Neglect by a Minn. assisted living facility led to a client's death, state health department says
Neglect by the Heritage House of Pequot Lakes led to the death of a client living at the assisted living facility, the Minnesota Department of Health reported.
An investigation completed by the state agency substantiated charges of neglect, described as improper catheter care and an unclean environment leading to death by a complex urinary tract infection.
"The home care provider is responsible for the neglect because it was not monitoring home health aides and their work performance," the report stated. "The facility ... failed to ensure that ordered and necessary cares were provided."
According to the report compiled by the Office of Health Facility Complaints at MDH, an investigator in February visited Heritage House, 5384 Country Care Lane, Pequot Lakes. Through interviews with staff, examinations of documents and observations of the facility, the investigator found a preponderance of evidence supporting a neglect finding. This included a failure to flush and change the client's catheter and a failure to maintain infection control on the catheter equipment.
Although not identified in the report, the Star Tribune reported the client who died at Heritage House within days of the investigation was 86-year-old Ralph Ford. Ford was admitted with diagnoses of Alzheimer's disease and a neurogenic bladder, or a lack of bladder control. This latter condition required a catheter inserted directly into the bladder through the abdomen.
Ford had a history of urinary tract infections and ongoing issues with his catheter becoming blocked, the report stated. Four months before Ford's death, a nurse practitioner ordered lab work and additional catheter flushes. Those orders were not processed by the provider, however, meaning they did not become part of the client's administration record.
The flushes were not completed, leading to further catheter blockages, the report stated. About seven weeks before Ford's death, a routine catheter change was performed by a urologist, who requested Heritage House instruct a nurse to change the catheter monthly going forward. A change was due three weeks before his death, although no records supported the change occurred.

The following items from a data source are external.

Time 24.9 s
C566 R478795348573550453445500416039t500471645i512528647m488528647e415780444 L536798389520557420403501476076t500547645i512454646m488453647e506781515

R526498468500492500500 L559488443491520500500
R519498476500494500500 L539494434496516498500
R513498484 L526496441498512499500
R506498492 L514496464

Two weeks later, Ford became lethargic and had a low-grade fever, soon diagnosed with another urinary tract infection at the emergency room. The investigator was able to meet with Ford, who could make eye contact but was unable to communicate. While on site, the investigator observed a catheter bag hanging on a shower hand rail in the shared bathroom attached to Ford's room. The tip of the bag, which connects to the tube leading to the bladder, was seen touching the bathroom floor. Ford died within a week of the investigator's visit.
Nurses interviewed by the MDH said a sudden and recent departure by a nursing director made it "confusing for the remaining two RNs (registered nurses) to figure out when things were due." The nurse said she thought the urologist was changing Ford's catheter.
Twenty-one pages attached to the report outline specific violations noted and the degree to which violations were considered serious. Among those were two Level 4 violations, denoting when a violation results in serious injury, impairment or death. These violations were of state statutes preserving the right of a person receiving home care services "to be served by people who are properly trained and competent to perform their duties," and "the right to be free from physical and verbal abuse, neglect, financial exploitation and all forms of maltreatment."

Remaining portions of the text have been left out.